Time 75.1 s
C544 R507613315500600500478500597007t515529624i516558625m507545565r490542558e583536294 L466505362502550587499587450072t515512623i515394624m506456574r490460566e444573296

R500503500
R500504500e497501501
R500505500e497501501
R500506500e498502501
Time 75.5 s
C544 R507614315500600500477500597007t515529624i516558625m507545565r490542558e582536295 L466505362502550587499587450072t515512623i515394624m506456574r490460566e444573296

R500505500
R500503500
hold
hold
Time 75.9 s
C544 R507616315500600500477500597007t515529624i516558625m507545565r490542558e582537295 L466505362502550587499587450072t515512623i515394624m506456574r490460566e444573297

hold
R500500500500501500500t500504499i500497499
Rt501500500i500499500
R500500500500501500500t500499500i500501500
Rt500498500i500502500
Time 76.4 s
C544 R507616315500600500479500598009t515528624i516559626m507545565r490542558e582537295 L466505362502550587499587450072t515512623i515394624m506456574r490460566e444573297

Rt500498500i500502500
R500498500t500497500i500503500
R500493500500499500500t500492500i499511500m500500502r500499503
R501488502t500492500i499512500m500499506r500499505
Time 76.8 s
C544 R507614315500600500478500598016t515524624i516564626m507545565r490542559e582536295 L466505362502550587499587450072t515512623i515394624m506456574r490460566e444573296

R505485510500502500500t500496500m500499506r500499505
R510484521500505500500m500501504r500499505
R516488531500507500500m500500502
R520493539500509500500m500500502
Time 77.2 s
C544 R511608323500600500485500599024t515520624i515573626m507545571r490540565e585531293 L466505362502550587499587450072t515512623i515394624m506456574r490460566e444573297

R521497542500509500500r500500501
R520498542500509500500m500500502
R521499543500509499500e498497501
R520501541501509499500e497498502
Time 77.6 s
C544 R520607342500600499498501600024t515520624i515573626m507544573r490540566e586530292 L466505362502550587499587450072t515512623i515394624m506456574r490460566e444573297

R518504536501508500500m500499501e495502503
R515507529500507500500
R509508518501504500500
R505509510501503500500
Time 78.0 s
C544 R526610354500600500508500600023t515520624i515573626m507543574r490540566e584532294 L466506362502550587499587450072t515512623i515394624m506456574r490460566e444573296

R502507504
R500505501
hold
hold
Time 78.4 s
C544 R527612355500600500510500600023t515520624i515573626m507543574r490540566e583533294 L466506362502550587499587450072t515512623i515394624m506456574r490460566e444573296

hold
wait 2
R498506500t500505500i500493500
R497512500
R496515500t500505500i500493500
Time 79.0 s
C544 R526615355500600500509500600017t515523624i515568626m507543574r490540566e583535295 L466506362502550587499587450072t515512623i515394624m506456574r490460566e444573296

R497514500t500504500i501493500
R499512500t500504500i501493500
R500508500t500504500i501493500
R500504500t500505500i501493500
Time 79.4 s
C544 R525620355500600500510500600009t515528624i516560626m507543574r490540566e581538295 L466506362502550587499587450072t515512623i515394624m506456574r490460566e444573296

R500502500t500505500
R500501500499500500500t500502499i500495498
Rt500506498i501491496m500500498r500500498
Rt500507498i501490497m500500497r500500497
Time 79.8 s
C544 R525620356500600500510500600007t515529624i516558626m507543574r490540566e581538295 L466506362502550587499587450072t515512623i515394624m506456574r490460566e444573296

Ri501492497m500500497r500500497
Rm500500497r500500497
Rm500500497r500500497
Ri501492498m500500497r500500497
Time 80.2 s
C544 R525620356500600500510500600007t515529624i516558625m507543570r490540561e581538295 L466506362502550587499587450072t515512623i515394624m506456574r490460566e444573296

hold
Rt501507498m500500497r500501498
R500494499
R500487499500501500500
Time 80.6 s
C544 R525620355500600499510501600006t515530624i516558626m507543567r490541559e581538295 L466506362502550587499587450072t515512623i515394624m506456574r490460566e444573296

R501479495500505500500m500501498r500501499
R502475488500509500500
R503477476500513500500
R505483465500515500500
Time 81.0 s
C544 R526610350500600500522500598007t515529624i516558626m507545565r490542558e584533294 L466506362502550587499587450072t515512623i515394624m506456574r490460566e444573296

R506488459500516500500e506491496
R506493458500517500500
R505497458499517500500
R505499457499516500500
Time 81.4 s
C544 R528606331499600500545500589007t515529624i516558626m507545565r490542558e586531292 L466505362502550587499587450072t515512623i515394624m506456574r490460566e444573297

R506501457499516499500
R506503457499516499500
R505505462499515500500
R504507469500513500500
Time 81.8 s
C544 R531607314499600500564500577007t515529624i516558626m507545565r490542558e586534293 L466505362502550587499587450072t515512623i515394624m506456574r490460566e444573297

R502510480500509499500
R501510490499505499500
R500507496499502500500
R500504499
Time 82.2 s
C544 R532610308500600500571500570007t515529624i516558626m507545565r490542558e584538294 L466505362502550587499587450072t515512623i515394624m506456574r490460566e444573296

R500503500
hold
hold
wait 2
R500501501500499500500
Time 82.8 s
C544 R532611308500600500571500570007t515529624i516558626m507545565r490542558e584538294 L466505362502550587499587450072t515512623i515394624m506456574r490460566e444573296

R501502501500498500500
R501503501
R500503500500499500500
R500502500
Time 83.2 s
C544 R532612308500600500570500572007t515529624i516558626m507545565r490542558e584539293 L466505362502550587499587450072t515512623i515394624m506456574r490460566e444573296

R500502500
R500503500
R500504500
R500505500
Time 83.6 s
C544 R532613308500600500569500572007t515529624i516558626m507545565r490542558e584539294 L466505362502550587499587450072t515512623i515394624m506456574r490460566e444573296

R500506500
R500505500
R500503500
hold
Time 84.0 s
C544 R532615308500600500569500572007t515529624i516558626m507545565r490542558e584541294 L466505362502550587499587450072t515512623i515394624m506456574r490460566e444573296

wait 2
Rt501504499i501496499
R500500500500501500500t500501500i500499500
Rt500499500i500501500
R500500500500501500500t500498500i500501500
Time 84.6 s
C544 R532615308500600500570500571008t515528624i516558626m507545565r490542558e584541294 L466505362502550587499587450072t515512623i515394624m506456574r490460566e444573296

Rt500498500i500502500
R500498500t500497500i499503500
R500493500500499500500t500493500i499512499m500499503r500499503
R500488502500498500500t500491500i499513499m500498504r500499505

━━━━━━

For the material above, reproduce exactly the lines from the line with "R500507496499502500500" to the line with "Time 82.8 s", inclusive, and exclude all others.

R500507496499502500500
R500504499
Time 82.2 s
C544 R532610308500600500571500570007t515529624i516558626m507545565r490542558e584538294 L466505362502550587499587450072t515512623i515394624m506456574r490460566e444573296

R500503500
hold
hold
wait 2
R500501501500499500500
Time 82.8 s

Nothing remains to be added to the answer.